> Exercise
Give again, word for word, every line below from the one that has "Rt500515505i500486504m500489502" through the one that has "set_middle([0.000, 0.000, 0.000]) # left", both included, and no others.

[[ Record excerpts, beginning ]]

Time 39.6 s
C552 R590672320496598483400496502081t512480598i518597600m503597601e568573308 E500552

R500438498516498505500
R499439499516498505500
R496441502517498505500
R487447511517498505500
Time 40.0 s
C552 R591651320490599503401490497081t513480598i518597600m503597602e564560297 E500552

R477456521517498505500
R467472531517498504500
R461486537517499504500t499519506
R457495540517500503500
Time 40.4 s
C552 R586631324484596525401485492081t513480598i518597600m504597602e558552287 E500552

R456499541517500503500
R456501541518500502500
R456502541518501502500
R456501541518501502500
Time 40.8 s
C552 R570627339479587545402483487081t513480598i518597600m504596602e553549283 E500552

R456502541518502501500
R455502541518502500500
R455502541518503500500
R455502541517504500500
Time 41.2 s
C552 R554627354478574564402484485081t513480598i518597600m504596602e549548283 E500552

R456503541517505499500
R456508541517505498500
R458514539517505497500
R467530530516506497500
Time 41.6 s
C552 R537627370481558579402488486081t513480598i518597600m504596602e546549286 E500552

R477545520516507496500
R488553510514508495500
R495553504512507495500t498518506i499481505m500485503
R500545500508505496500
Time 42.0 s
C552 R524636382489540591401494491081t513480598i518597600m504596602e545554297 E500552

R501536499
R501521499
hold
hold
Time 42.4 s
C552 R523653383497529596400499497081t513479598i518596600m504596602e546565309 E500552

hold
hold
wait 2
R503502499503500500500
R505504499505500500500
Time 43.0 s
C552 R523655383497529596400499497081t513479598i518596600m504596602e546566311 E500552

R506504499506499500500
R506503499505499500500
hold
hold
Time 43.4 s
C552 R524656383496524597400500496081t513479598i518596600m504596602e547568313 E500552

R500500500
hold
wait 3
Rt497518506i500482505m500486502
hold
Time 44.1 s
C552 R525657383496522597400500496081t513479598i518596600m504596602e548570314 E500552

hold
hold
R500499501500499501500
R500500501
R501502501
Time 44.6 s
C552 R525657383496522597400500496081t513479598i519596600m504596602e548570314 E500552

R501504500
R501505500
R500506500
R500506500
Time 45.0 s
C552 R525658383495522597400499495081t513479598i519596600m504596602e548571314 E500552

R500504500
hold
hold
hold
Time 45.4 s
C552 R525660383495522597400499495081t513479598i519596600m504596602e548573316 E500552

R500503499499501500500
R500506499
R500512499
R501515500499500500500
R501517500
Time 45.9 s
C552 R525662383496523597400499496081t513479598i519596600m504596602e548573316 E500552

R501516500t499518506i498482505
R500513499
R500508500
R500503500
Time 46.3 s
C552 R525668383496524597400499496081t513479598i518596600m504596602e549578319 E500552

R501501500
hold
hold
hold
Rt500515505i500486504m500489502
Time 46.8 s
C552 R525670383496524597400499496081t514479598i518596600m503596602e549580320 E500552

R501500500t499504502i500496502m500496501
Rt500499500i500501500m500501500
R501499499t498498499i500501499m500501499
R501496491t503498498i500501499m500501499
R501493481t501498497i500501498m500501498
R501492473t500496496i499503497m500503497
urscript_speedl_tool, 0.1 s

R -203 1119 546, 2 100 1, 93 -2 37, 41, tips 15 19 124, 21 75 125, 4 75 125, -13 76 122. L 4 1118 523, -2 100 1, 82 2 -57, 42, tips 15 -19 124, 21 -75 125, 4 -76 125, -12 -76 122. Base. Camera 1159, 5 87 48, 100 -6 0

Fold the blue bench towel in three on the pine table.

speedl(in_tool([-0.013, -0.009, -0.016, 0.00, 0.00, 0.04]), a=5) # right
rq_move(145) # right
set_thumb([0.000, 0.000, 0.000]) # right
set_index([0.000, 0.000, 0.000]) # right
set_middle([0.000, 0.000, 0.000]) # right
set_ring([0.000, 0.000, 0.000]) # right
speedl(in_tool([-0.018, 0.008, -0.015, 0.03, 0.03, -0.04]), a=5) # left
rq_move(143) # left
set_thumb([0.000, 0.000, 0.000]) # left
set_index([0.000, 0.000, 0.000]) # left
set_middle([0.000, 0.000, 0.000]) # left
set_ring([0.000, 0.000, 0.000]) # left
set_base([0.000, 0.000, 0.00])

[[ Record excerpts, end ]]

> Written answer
Rt500515505i500486504m500489502
Time 46.8 s
C552 R525670383496524597400499496081t514479598i518596600m503596602e549580320 E500552

R501500500t499504502i500496502m500496501
Rt500499500i500501500m500501500
R501499499t498498499i500501499m500501499
R501496491t503498498i500501499m500501499
R501493481t501498497i500501498m500501498
R501492473t500496496i499503497m500503497
urscript_speedl_tool, 0.1 s

R -203 1119 546, 2 100 1, 93 -2 37, 41, tips 15 19 124, 21 75 125, 4 75 125, -13 76 122. L 4 1118 523, -2 100 1, 82 2 -57, 42, tips 15 -19 124, 21 -75 125, 4 -76 125, -12 -76 122. Base. Camera 1159, 5 87 48, 100 -6 0

Fold the blue bench towel in three on the pine table.

speedl(in_tool([-0.013, -0.009, -0.016, 0.00, 0.00, 0.04]), a=5) # right
rq_move(145) # right
set_thumb([0.000, 0.000, 0.000]) # right
set_index([0.000, 0.000, 0.000]) # right
set_middle([0.000, 0.000, 0.000]) # right
set_ring([0.000, 0.000, 0.000]) # right
speedl(in_tool([-0.018, 0.008, -0.015, 0.03, 0.03, -0.04]), a=5) # left
rq_move(143) # left
set_thumb([0.000, 0.000, 0.000]) # left
set_index([0.000, 0.000, 0.000]) # left
set_middle([0.000, 0.000, 0.000]) # left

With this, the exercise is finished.